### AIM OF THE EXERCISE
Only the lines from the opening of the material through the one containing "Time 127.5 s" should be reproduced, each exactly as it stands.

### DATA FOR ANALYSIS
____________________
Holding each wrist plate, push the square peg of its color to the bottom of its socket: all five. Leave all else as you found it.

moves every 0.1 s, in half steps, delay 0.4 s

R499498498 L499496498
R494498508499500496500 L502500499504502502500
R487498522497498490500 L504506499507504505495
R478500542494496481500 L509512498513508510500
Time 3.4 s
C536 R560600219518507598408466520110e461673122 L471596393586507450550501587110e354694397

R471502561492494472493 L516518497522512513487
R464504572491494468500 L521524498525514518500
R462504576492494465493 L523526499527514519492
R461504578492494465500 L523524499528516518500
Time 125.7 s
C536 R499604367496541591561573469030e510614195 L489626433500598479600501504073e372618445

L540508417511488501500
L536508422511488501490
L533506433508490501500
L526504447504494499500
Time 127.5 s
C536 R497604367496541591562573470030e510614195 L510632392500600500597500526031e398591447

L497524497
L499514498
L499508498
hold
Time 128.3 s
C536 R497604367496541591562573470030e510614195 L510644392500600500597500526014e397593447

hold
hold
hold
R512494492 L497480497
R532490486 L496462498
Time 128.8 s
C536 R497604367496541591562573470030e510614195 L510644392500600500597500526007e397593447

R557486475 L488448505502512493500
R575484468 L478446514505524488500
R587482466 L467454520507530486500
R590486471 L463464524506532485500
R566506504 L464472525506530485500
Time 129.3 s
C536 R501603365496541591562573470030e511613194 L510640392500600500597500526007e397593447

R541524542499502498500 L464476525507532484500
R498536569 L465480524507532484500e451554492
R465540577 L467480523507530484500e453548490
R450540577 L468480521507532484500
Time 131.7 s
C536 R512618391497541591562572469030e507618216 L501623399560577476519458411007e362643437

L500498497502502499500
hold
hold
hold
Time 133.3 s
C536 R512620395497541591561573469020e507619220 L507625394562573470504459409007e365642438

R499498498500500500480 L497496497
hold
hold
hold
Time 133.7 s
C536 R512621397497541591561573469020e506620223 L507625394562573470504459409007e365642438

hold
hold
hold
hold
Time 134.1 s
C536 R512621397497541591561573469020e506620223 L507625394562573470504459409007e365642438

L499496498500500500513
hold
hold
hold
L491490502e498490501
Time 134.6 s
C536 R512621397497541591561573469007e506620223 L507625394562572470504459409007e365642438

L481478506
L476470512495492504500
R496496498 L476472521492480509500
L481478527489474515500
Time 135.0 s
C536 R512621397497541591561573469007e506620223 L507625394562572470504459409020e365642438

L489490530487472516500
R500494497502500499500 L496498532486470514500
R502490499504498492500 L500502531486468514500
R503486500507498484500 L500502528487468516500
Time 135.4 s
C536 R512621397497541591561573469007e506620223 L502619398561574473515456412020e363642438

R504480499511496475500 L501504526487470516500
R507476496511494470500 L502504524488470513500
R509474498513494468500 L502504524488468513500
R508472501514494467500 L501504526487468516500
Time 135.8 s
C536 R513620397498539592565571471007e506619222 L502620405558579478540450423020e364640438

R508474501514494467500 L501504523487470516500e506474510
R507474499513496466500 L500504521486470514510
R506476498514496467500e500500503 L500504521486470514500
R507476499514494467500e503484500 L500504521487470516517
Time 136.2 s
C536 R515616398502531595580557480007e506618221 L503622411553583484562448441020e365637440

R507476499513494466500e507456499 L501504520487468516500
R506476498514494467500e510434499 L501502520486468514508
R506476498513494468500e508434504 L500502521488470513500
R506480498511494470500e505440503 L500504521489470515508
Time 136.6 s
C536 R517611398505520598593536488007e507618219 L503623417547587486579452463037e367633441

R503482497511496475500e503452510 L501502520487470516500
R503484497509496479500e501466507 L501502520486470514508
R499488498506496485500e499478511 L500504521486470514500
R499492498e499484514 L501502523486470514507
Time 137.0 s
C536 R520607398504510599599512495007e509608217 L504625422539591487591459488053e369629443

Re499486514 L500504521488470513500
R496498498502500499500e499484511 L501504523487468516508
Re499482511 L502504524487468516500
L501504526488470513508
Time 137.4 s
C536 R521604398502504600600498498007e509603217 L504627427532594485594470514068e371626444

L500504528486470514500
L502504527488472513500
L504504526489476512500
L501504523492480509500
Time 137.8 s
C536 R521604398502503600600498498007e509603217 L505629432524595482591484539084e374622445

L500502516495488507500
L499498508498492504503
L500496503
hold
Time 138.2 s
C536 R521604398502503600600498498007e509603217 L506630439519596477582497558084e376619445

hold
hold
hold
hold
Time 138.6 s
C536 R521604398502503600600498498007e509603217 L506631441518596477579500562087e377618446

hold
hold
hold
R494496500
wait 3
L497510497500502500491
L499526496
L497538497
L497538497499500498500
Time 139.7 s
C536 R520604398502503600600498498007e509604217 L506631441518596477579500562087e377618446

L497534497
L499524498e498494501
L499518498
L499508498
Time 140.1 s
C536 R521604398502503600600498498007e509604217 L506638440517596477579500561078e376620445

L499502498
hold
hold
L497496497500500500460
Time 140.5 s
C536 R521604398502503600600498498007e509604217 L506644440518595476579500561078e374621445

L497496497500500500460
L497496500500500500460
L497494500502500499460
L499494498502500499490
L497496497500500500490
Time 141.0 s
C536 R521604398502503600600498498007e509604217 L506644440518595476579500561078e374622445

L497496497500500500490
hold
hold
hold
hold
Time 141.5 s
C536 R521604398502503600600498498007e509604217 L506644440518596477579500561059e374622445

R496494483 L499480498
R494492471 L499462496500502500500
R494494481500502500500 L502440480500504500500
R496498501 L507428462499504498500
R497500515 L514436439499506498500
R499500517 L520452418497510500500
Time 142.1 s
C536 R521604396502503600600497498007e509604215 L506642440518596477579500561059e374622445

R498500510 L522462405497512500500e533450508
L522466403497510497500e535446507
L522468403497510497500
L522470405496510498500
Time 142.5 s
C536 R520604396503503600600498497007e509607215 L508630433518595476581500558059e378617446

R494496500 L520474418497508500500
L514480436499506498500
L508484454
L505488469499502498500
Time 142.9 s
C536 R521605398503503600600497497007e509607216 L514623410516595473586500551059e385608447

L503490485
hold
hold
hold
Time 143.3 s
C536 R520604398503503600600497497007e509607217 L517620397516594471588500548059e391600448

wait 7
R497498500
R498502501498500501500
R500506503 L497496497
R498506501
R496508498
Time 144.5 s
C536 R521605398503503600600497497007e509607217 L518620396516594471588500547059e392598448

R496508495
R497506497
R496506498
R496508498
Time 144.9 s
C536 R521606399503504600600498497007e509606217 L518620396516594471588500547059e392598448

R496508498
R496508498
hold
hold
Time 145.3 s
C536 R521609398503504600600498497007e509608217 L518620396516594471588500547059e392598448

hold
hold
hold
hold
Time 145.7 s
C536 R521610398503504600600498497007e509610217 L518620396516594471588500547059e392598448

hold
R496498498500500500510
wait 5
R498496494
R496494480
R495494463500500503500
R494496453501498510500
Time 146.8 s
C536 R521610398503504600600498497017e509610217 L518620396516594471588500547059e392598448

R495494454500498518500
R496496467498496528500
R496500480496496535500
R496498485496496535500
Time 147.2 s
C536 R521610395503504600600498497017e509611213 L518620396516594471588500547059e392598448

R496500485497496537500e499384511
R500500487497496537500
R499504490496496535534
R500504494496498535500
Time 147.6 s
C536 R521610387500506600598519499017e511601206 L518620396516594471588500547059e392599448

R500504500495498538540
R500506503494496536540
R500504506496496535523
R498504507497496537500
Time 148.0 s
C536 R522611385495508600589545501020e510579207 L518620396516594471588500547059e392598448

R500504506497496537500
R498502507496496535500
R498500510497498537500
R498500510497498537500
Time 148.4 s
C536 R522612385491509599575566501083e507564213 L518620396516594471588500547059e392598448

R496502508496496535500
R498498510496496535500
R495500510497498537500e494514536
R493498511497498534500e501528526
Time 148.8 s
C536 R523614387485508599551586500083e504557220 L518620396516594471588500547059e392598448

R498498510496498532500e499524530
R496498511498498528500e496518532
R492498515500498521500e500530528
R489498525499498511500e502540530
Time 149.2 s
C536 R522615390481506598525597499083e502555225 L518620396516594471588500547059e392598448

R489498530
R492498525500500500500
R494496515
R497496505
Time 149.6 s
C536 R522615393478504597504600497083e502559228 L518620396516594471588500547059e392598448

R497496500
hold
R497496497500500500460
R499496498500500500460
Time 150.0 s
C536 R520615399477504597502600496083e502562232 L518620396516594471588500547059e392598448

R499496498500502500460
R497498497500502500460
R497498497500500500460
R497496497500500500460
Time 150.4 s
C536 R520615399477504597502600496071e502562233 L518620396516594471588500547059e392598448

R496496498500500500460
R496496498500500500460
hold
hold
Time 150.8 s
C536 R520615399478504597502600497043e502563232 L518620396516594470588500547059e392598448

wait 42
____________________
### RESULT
Holding each wrist plate, push the square peg of its color to the bottom of its socket: all five. Leave all else as you found it.

moves every 0.1 s, in half steps, delay 0.4 s

R499498498 L499496498
R494498508499500496500 L502500499504502502500
R487498522497498490500 L504506499507504505495
R478500542494496481500 L509512498513508510500
Time 3.4 s
C536 R560600219518507598408466520110e461673122 L471596393586507450550501587110e354694397

R471502561492494472493 L516518497522512513487
R464504572491494468500 L521524498525514518500
R462504576492494465493 L523526499527514519492
R461504578492494465500 L523524499528516518500
Time 125.7 s
C536 R499604367496541591561573469030e510614195 L489626433500598479600501504073e372618445

L540508417511488501500
L536508422511488501490
L533506433508490501500
L526504447504494499500
Time 127.5 s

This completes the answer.